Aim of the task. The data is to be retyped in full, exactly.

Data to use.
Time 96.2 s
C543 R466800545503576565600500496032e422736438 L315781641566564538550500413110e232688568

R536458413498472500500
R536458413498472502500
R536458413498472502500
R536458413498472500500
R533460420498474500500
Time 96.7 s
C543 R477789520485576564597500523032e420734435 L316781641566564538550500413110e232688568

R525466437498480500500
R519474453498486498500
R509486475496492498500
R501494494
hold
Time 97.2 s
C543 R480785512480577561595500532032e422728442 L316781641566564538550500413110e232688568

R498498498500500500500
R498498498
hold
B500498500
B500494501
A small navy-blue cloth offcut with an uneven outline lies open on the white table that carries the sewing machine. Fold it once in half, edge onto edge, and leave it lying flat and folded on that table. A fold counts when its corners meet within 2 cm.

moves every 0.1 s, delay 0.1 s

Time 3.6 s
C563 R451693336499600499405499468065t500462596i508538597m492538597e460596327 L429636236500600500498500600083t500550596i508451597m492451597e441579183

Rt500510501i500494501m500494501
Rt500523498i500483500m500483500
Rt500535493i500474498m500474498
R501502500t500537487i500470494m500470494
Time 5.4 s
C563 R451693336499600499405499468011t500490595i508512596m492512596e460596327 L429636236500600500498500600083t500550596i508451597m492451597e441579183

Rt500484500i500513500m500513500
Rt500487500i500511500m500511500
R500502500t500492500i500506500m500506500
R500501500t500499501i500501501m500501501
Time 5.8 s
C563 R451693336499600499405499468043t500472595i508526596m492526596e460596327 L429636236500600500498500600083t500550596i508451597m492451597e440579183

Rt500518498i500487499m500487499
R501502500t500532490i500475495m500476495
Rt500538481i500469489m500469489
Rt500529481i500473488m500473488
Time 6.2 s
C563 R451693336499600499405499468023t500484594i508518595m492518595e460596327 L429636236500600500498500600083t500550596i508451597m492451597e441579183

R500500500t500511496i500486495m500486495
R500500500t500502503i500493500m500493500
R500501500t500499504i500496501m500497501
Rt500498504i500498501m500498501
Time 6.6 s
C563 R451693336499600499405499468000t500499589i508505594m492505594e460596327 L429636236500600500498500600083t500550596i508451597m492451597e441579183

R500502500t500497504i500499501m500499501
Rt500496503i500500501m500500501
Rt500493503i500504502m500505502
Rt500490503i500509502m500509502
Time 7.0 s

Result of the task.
Time 96.2 s
C543 R466800545503576565600500496032e422736438 L315781641566564538550500413110e232688568

R536458413498472500500
R536458413498472502500
R536458413498472502500
R536458413498472500500
R533460420498474500500
Time 96.7 s
C543 R477789520485576564597500523032e420734435 L316781641566564538550500413110e232688568

R525466437498480500500
R519474453498486498500
R509486475496492498500
R501494494
hold
Time 97.2 s
C543 R480785512480577561595500532032e422728442 L316781641566564538550500413110e232688568

R498498498500500500500
R498498498
hold
B500498500
B500494501
A small navy-blue cloth offcut with an uneven outline lies open on the white table that carries the sewing machine. Fold it once in half, edge onto edge, and leave it lying flat and folded on that table. A fold counts when its corners meet within 2 cm.

moves every 0.1 s, delay 0.1 s

Time 3.6 s
C563 R451693336499600499405499468065t500462596i508538597m492538597e460596327 L429636236500600500498500600083t500550596i508451597m492451597e441579183

Rt500510501i500494501m500494501
Rt500523498i500483500m500483500
Rt500535493i500474498m500474498
R501502500t500537487i500470494m500470494
Time 5.4 s
C563 R451693336499600499405499468011t500490595i508512596m492512596e460596327 L429636236500600500498500600083t500550596i508451597m492451597e441579183

Rt500484500i500513500m500513500
Rt500487500i500511500m500511500
R500502500t500492500i500506500m500506500
R500501500t500499501i500501501m500501501
Time 5.8 s
C563 R451693336499600499405499468043t500472595i508526596m492526596e460596327 L429636236500600500498500600083t500550596i508451597m492451597e440579183

Rt500518498i500487499m500487499
R501502500t500532490i500475495m500476495
Rt500538481i500469489m500469489
Rt500529481i500473488m500473488
Time 6.2 s
C563 R451693336499600499405499468023t500484594i508518595m492518595e460596327 L429636236500600500498500600083t500550596i508451597m492451597e441579183

R500500500t500511496i500486495m500486495
R500500500t500502503i500493500m500493500
R500501500t500499504i500496501m500497501
Rt500498504i500498501m500498501
Time 6.6 s
C563 R451693336499600499405499468000t500499589i508505594m492505594e460596327 L429636236500600500498500600083t500550596i508451597m492451597e441579183

R500502500t500497504i500499501m500499501
Rt500496503i500500501m500500501
Rt500493503i500504502m500505502
Rt500490503i500509502m500509502
Time 7.0 s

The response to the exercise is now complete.